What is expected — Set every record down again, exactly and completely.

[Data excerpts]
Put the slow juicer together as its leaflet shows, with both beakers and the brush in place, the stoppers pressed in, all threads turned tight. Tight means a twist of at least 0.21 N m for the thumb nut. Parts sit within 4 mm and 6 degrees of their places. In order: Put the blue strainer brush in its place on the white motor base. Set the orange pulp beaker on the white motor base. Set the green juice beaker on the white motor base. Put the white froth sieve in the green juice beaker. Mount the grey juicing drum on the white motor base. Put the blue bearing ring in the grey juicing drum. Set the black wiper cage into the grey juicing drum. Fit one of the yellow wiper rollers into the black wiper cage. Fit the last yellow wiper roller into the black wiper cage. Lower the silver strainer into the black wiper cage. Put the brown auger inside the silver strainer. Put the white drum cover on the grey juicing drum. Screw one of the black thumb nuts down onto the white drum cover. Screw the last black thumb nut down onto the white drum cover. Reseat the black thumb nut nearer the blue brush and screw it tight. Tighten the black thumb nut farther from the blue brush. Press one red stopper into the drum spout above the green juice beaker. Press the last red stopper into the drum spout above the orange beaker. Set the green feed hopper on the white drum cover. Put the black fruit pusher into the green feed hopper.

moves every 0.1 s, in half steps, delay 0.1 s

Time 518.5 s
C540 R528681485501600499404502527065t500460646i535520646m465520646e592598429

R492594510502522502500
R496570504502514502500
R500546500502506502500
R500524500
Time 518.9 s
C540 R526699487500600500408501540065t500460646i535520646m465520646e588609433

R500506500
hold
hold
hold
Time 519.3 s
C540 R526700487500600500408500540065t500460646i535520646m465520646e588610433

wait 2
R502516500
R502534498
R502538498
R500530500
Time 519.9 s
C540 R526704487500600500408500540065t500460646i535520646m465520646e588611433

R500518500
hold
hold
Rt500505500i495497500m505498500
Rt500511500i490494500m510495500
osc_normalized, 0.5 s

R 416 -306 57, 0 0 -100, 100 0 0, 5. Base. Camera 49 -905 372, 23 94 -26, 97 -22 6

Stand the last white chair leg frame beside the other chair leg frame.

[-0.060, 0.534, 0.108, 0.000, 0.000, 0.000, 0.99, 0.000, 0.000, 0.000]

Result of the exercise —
Put the slow juicer together as its leaflet shows, with both beakers and the brush in place, the stoppers pressed in, all threads turned tight. Tight means a twist of at least 0.21 N m for the thumb nut. Parts sit within 4 mm and 6 degrees of their places. In order: Put the blue strainer brush in its place on the white motor base. Set the orange pulp beaker on the white motor base. Set the green juice beaker on the white motor base. Put the white froth sieve in the green juice beaker. Mount the grey juicing drum on the white motor base. Put the blue bearing ring in the grey juicing drum. Set the black wiper cage into the grey juicing drum. Fit one of the yellow wiper rollers into the black wiper cage. Fit the last yellow wiper roller into the black wiper cage. Lower the silver strainer into the black wiper cage. Put the brown auger inside the silver strainer. Put the white drum cover on the grey juicing drum. Screw one of the black thumb nuts down onto the white drum cover. Screw the last black thumb nut down onto the white drum cover. Reseat the black thumb nut nearer the blue brush and screw it tight. Tighten the black thumb nut farther from the blue brush. Press one red stopper into the drum spout above the green juice beaker. Press the last red stopper into the drum spout above the orange beaker. Set the green feed hopper on the white drum cover. Put the black fruit pusher into the green feed hopper.

moves every 0.1 s, in half steps, delay 0.1 s

Time 518.5 s
C540 R528681485501600499404502527065t500460646i535520646m465520646e592598429

R492594510502522502500
R496570504502514502500
R500546500502506502500
R500524500
Time 518.9 s
C540 R526699487500600500408501540065t500460646i535520646m465520646e588609433

R500506500
hold
hold
hold
Time 519.3 s
C540 R526700487500600500408500540065t500460646i535520646m465520646e588610433

wait 2
R502516500
R502534498
R502538498
R500530500
Time 519.9 s
C540 R526704487500600500408500540065t500460646i535520646m465520646e588611433

R500518500
hold
hold
Rt500505500i495497500m505498500
Rt500511500i490494500m510495500
osc_normalized, 0.5 s

R 416 -306 57, 0 0 -100, 100 0 0, 5. Base. Camera 49 -905 372, 23 94 -26, 97 -22 6

Stand the last white chair leg frame beside the other chair leg frame.

[-0.060, 0.534, 0.108, 0.000, 0.000, 0.000, 0.99, 0.000, 0.000, 0.000]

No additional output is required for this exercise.